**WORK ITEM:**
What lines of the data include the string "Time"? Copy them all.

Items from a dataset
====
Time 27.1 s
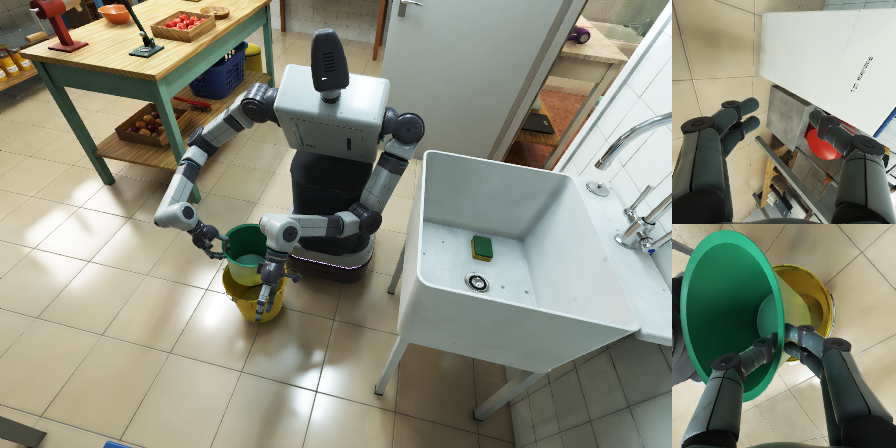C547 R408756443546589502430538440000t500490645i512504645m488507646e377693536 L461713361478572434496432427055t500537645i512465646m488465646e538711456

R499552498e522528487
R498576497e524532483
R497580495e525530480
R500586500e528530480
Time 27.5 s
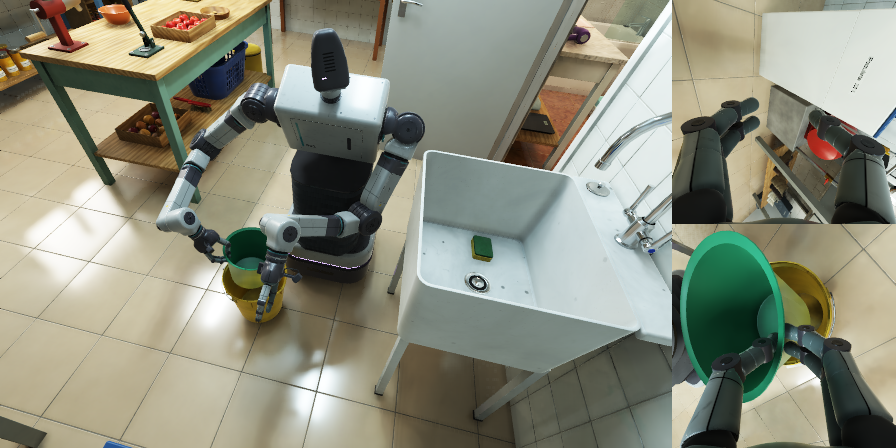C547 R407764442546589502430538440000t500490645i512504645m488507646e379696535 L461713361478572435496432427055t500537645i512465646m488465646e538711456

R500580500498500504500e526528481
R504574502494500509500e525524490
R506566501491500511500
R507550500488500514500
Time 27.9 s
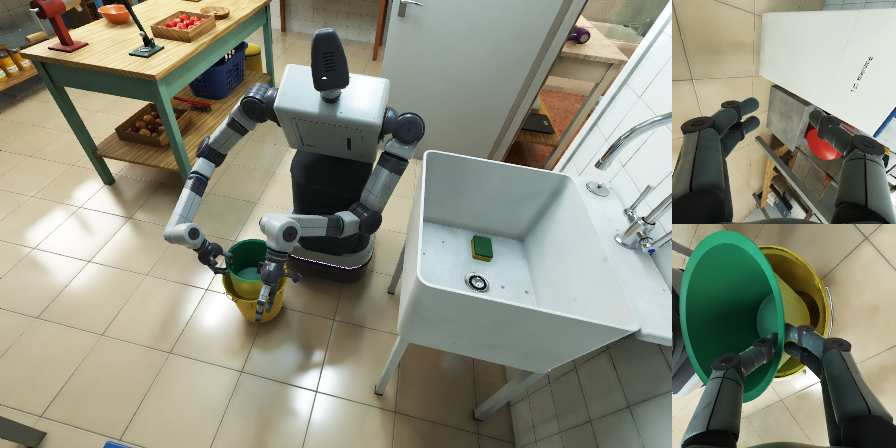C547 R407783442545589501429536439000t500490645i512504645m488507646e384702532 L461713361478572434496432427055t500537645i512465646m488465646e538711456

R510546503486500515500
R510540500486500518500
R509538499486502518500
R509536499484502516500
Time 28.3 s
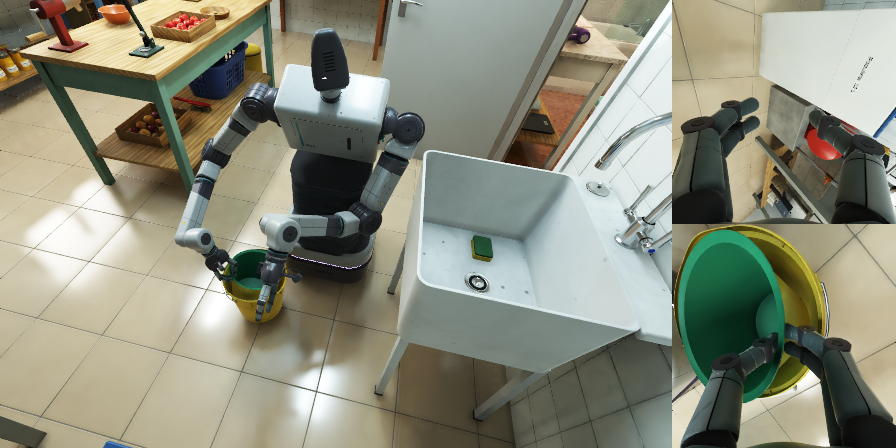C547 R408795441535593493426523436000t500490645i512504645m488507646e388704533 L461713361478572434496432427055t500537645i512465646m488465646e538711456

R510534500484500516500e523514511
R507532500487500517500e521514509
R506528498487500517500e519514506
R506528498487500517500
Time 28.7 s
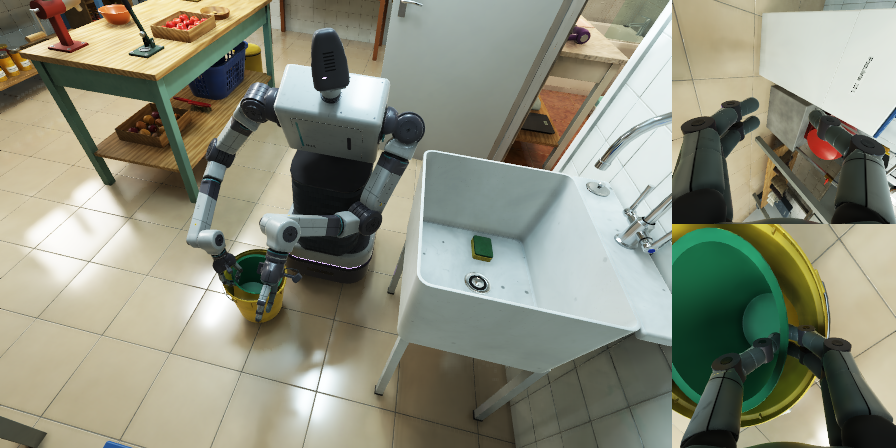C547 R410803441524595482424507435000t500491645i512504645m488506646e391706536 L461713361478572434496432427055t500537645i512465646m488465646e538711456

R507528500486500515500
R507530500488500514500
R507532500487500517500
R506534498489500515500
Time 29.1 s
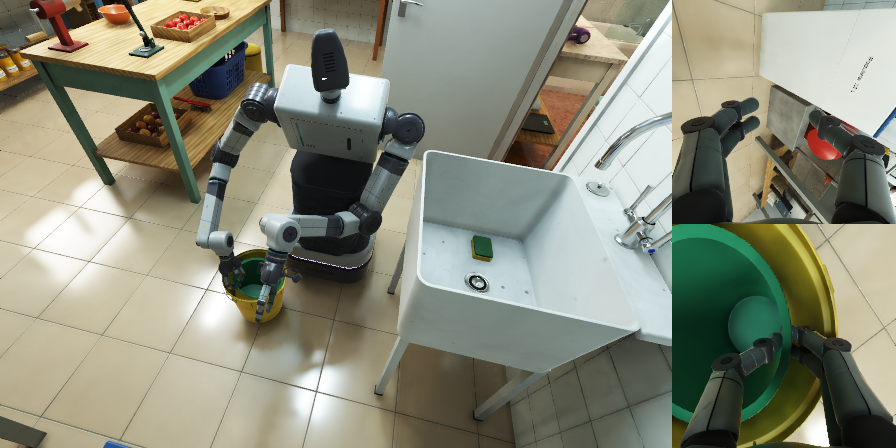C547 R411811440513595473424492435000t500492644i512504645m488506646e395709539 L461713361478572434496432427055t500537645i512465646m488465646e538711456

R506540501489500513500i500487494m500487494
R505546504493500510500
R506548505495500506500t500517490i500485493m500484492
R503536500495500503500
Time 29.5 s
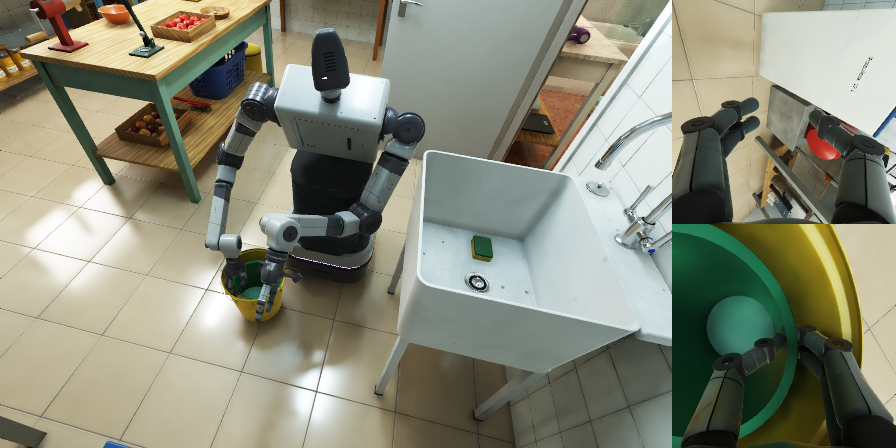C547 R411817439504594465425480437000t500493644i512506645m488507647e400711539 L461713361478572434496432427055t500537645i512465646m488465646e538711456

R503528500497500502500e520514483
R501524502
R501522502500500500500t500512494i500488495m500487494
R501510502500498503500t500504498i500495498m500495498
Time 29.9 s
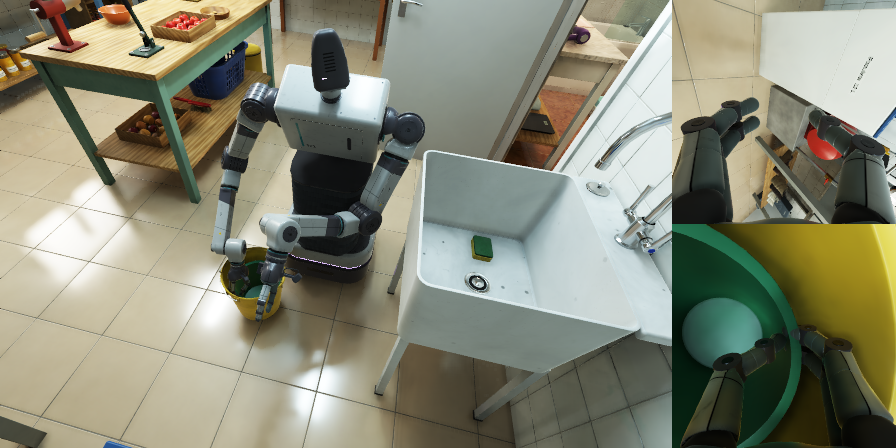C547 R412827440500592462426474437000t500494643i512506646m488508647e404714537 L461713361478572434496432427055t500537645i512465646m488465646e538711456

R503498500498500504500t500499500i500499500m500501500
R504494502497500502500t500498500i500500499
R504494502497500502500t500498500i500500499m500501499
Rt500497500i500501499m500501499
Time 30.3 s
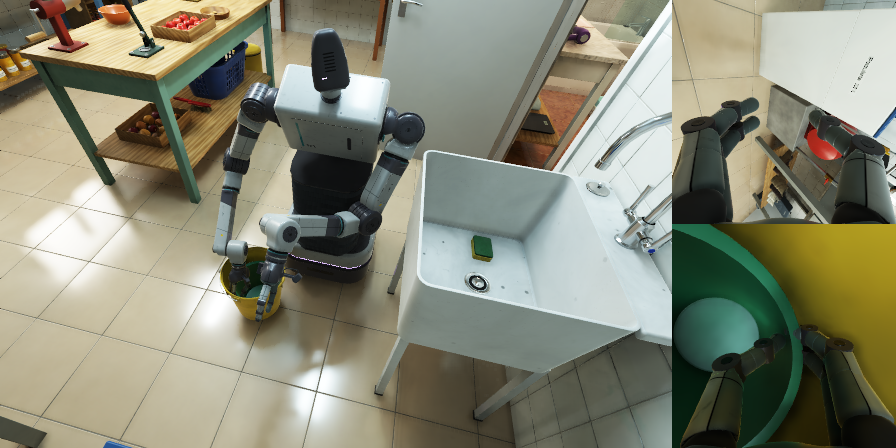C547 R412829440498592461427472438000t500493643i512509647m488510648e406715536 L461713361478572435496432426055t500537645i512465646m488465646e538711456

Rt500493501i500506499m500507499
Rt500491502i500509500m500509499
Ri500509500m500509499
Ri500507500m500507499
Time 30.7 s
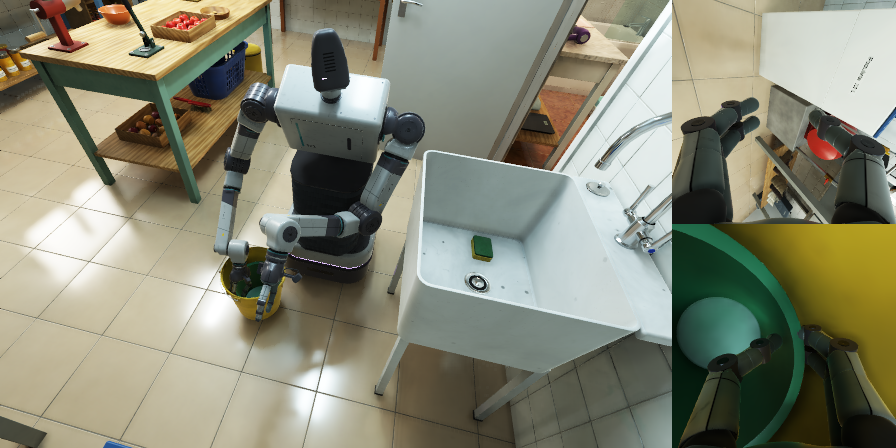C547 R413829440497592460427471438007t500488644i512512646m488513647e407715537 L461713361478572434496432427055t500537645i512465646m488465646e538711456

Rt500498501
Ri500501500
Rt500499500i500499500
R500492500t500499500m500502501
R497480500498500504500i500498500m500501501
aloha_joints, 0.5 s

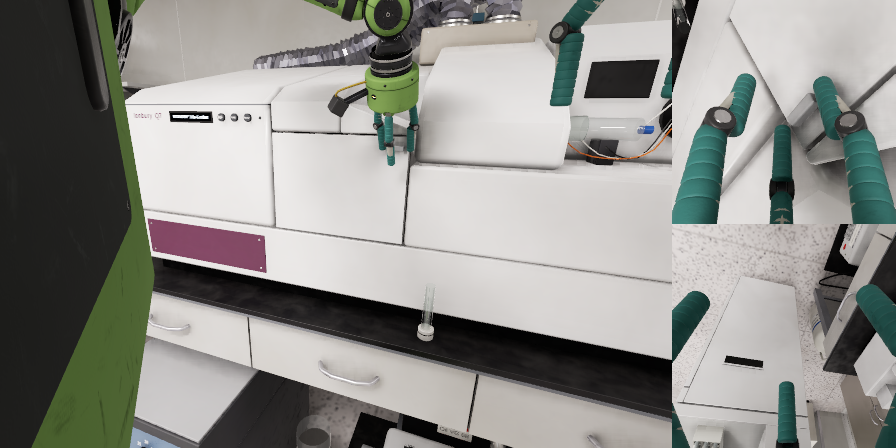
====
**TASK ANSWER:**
Time 27.1 s
Time 27.5 s
Time 27.9 s
Time 28.3 s
Time 28.7 s
Time 29.1 s
Time 29.5 s
Time 29.9 s
Time 30.3 s
Time 30.7 s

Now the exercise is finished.